L’ipotesi di lavoro, che può rappresentare, ancora oggi, il banco di prova della volontà riformatrice del Governo e delle forze politiche, prevede una struttura composta da tre organi: un C.I. -Comitato di indirizzo- (qualcosa di meno di un consiglio di amministrazione, qualcosa di più di un consiglio di vigilanza), composto da rappresentanti della politica, delle parti sociali o da queste ultime indicati (la Cgil, infatti, conservava una riserva sulla presenza diretta dei sindacalisti negli organismi di gestione); una sorta di amministratore delegato, figura di fiducia del Governo (sul modello delle Asl), che sostituisce, rafforzandone le competenze, l’attuale direttore generale ed ha la rappresentanza legale dell’istituto; un presidente, nominato dal Governo, all’interno di una rosa di nomi proposta dalle parti sociali, che assume la rappresentanza istituzionale dell’istituto.

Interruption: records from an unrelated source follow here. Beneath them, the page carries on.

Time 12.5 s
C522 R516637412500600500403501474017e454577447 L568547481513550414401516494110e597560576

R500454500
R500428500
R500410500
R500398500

Ragioni politiche fecero sì che questa proposta non decollasse. Eppure essa è di tutta attualità. Si tratta, è chiaro, di un compromesso tra le diverse esigenze, ma risolve, a mio avviso, brillantemente la natura della governance plurale di istituti così originali e strategici quali quelli previdenziali e assistenziali pubblici. Se da un lato, infatti, non vi è alcuna ragione per la quale (superato anche il clima politico-istituzionale di Tangentopoli) i sindacati dei lavoratori e dei datori di lavoro, in quanto legittimi rappresentanti degli associati, restino fuori dalla gestione di enti che sono, prevalentemente, finanziati dai contributi sociali, dall’altro è ovvio e ragionevole che il Governo voglia e debba essere presente nella gestione di bilanci pubblici così rilevanti al cui pareggio la collettività contribuisce. Oggi la situazione è squilibrata e va rimediata.
Conclusione
L’agenda, anche in questo campo, si presenta complessa, ma interessante e non impossibile da affrontare. Se il Governo e la politica intendono seguire la strada principale e non le scorciatoie di comodo, possiamo ipotizzare un confronto serio, ma il cui esito sia una vera riforma, che chiuda per anni il capitolo, e non un aggiustamento di comodo. Per questo, ripeto, la soluzione più seria è una delega al Governo per consentire, in tempi brevi, una trattativa rigorosa e completa. Lo stesso dobbiamo fare per le prestazioni, rinunciando ad intervenire sul valore della pensione ed orientandoci a gestire la flessibilità dell’età di uscita, anche attraverso una sua lievitazione. Dalla legge Dini ad oggi sono cambiate molte cose, ma due soprattutto. La prima riguarda la esplosione, oltre ogni previsione, del mercato del lavoro verso la flessibilità; il che pone la urgenza della condizione previdenziale delle giovani generazioni. Il ritardo che stiamo accumulando nell’affrontare questa situazione, che possiamo definire una emergenza, è colpevole. La seconda è data dalla straordinaria crescita dell’attesa di vita, anche qui oltre le previsioni. Dato positivo e che come tale va vissuto, ma che implica una nuova politica di welfare. A queste priorità è necessario rispondere; ora. La riforma delle prestazioni e la riforma degli enti che le gestiscono, pertanto, possono andare insieme. Più presto si comincia a discutere sul serio, attorno ad un tavolo e non a seguito degli annunci estivi, meglio è.